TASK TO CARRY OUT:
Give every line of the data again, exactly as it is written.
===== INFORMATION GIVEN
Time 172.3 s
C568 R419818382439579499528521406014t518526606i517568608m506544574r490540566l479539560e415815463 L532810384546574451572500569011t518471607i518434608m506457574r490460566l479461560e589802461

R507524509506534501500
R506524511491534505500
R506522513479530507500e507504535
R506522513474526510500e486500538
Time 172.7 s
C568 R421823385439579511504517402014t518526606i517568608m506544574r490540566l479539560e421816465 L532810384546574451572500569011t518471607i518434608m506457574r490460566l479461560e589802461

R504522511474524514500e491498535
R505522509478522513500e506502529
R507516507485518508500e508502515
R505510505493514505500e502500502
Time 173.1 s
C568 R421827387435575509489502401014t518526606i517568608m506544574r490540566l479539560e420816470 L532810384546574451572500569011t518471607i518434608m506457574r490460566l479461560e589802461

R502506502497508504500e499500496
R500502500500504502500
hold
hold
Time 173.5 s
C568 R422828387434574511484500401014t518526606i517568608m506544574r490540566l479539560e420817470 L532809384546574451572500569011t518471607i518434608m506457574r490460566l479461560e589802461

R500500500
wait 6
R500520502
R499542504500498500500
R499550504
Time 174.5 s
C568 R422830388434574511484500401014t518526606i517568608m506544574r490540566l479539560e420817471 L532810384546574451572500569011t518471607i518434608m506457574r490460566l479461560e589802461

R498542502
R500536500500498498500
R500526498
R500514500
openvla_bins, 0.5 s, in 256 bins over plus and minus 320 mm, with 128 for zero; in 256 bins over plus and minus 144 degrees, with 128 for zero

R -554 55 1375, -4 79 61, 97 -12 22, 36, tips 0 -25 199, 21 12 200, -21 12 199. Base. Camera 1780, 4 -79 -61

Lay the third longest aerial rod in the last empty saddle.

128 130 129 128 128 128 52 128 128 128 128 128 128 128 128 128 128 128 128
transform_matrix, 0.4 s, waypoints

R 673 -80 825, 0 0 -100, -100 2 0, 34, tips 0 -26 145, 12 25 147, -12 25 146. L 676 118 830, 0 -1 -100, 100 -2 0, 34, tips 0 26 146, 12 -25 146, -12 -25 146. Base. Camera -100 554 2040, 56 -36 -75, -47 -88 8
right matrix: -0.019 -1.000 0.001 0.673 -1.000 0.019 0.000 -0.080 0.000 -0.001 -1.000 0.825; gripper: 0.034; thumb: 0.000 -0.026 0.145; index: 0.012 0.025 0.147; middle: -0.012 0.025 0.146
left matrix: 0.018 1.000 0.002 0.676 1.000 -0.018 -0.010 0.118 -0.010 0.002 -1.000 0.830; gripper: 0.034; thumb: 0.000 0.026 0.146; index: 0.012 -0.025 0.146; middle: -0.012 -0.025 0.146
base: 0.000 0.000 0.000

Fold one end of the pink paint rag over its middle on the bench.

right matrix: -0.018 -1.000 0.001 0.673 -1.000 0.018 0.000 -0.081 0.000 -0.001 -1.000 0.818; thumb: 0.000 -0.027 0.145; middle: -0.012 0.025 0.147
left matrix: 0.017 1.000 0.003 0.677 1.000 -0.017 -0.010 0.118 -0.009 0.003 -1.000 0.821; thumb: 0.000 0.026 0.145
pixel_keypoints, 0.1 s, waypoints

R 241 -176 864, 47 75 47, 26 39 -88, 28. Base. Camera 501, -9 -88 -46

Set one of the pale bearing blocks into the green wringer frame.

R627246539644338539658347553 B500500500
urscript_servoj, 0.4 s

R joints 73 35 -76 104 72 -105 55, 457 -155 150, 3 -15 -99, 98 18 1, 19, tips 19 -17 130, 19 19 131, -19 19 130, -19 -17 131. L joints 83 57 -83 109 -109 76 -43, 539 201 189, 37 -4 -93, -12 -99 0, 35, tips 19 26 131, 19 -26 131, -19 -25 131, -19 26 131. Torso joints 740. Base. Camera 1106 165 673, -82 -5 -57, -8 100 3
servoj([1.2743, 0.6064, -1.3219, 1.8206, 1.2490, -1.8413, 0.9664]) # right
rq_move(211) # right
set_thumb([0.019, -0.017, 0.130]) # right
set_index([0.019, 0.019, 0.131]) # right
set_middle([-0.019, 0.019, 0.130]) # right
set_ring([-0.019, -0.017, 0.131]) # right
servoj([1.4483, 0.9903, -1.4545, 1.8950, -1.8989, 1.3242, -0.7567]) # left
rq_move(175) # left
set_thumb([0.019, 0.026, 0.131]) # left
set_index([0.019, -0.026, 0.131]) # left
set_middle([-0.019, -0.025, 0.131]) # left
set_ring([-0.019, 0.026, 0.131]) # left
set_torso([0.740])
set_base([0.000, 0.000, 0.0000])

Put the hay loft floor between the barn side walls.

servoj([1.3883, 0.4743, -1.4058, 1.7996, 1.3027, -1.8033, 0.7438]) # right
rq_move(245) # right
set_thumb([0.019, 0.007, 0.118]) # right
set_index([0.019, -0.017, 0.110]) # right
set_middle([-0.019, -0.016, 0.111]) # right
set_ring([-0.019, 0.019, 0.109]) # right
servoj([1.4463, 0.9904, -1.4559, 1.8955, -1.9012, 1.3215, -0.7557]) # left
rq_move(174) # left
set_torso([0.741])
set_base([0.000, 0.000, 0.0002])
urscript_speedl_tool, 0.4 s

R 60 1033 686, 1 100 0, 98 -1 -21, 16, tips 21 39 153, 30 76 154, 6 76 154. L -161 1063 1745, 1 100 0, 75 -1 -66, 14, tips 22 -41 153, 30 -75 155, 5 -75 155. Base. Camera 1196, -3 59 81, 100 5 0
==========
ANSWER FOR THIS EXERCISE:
Time 172.3 s
C568 R419818382439579499528521406014t518526606i517568608m506544574r490540566l479539560e415815463 L532810384546574451572500569011t518471607i518434608m506457574r490460566l479461560e589802461

R507524509506534501500
R506524511491534505500
R506522513479530507500e507504535
R506522513474526510500e486500538
Time 172.7 s
C568 R421823385439579511504517402014t518526606i517568608m506544574r490540566l479539560e421816465 L532810384546574451572500569011t518471607i518434608m506457574r490460566l479461560e589802461

R504522511474524514500e491498535
R505522509478522513500e506502529
R507516507485518508500e508502515
R505510505493514505500e502500502
Time 173.1 s
C568 R421827387435575509489502401014t518526606i517568608m506544574r490540566l479539560e420816470 L532810384546574451572500569011t518471607i518434608m506457574r490460566l479461560e589802461

R502506502497508504500e499500496
R500502500500504502500
hold
hold
Time 173.5 s
C568 R422828387434574511484500401014t518526606i517568608m506544574r490540566l479539560e420817470 L532809384546574451572500569011t518471607i518434608m506457574r490460566l479461560e589802461

R500500500
wait 6
R500520502
R499542504500498500500
R499550504
Time 174.5 s
C568 R422830388434574511484500401014t518526606i517568608m506544574r490540566l479539560e420817471 L532810384546574451572500569011t518471607i518434608m506457574r490460566l479461560e589802461

R498542502
R500536500500498498500
R500526498
R500514500
openvla_bins, 0.5 s, in 256 bins over plus and minus 320 mm, with 128 for zero; in 256 bins over plus and minus 144 degrees, with 128 for zero

R -554 55 1375, -4 79 61, 97 -12 22, 36, tips 0 -25 199, 21 12 200, -21 12 199. Base. Camera 1780, 4 -79 -61

Lay the third longest aerial rod in the last empty saddle.

128 130 129 128 128 128 52 128 128 128 128 128 128 128 128 128 128 128 128
transform_matrix, 0.4 s, waypoints

R 673 -80 825, 0 0 -100, -100 2 0, 34, tips 0 -26 145, 12 25 147, -12 25 146. L 676 118 830, 0 -1 -100, 100 -2 0, 34, tips 0 26 146, 12 -25 146, -12 -25 146. Base. Camera -100 554 2040, 56 -36 -75, -47 -88 8
right matrix: -0.019 -1.000 0.001 0.673 -1.000 0.019 0.000 -0.080 0.000 -0.001 -1.000 0.825; gripper: 0.034; thumb: 0.000 -0.026 0.145; index: 0.012 0.025 0.147; middle: -0.012 0.025 0.146
left matrix: 0.018 1.000 0.002 0.676 1.000 -0.018 -0.010 0.118 -0.010 0.002 -1.000 0.830; gripper: 0.034; thumb: 0.000 0.026 0.146; index: 0.012 -0.025 0.146; middle: -0.012 -0.025 0.146
base: 0.000 0.000 0.000

Fold one end of the pink paint rag over its middle on the bench.

right matrix: -0.018 -1.000 0.001 0.673 -1.000 0.018 0.000 -0.081 0.000 -0.001 -1.000 0.818; thumb: 0.000 -0.027 0.145; middle: -0.012 0.025 0.147
left matrix: 0.017 1.000 0.003 0.677 1.000 -0.017 -0.010 0.118 -0.009 0.003 -1.000 0.821; thumb: 0.000 0.026 0.145
pixel_keypoints, 0.1 s, waypoints

R 241 -176 864, 47 75 47, 26 39 -88, 28. Base. Camera 501, -9 -88 -46

Set one of the pale bearing blocks into the green wringer frame.

R627246539644338539658347553 B500500500
urscript_servoj, 0.4 s

R joints 73 35 -76 104 72 -105 55, 457 -155 150, 3 -15 -99, 98 18 1, 19, tips 19 -17 130, 19 19 131, -19 19 130, -19 -17 131. L joints 83 57 -83 109 -109 76 -43, 539 201 189, 37 -4 -93, -12 -99 0, 35, tips 19 26 131, 19 -26 131, -19 -25 131, -19 26 131. Torso joints 740. Base. Camera 1106 165 673, -82 -5 -57, -8 100 3
servoj([1.2743, 0.6064, -1.3219, 1.8206, 1.2490, -1.8413, 0.9664]) # right
rq_move(211) # right
set_thumb([0.019, -0.017, 0.130]) # right
set_index([0.019, 0.019, 0.131]) # right
set_middle([-0.019, 0.019, 0.130]) # right
set_ring([-0.019, -0.017, 0.131]) # right
servoj([1.4483, 0.9903, -1.4545, 1.8950, -1.8989, 1.3242, -0.7567]) # left
rq_move(175) # left
set_thumb([0.019, 0.026, 0.131]) # left
set_index([0.019, -0.026, 0.131]) # left
set_middle([-0.019, -0.025, 0.131]) # left
set_ring([-0.019, 0.026, 0.131]) # left
set_torso([0.740])
set_base([0.000, 0.000, 0.0000])

Put the hay loft floor between the barn side walls.

servoj([1.3883, 0.4743, -1.4058, 1.7996, 1.3027, -1.8033, 0.7438]) # right
rq_move(245) # right
set_thumb([0.019, 0.007, 0.118]) # right
set_index([0.019, -0.017, 0.110]) # right
set_middle([-0.019, -0.016, 0.111]) # right
set_ring([-0.019, 0.019, 0.109]) # right
servoj([1.4463, 0.9904, -1.4559, 1.8955, -1.9012, 1.3215, -0.7557]) # left
rq_move(174) # left
set_torso([0.741])
set_base([0.000, 0.000, 0.0002])
urscript_speedl_tool, 0.4 s

R 60 1033 686, 1 100 0, 98 -1 -21, 16, tips 21 39 153, 30 76 154, 6 76 154. L -161 1063 1745, 1 100 0, 75 -1 -66, 14, tips 22 -41 153, 30 -75 155, 5 -75 155. Base. Camera 1196, -3 59 81, 100 5 0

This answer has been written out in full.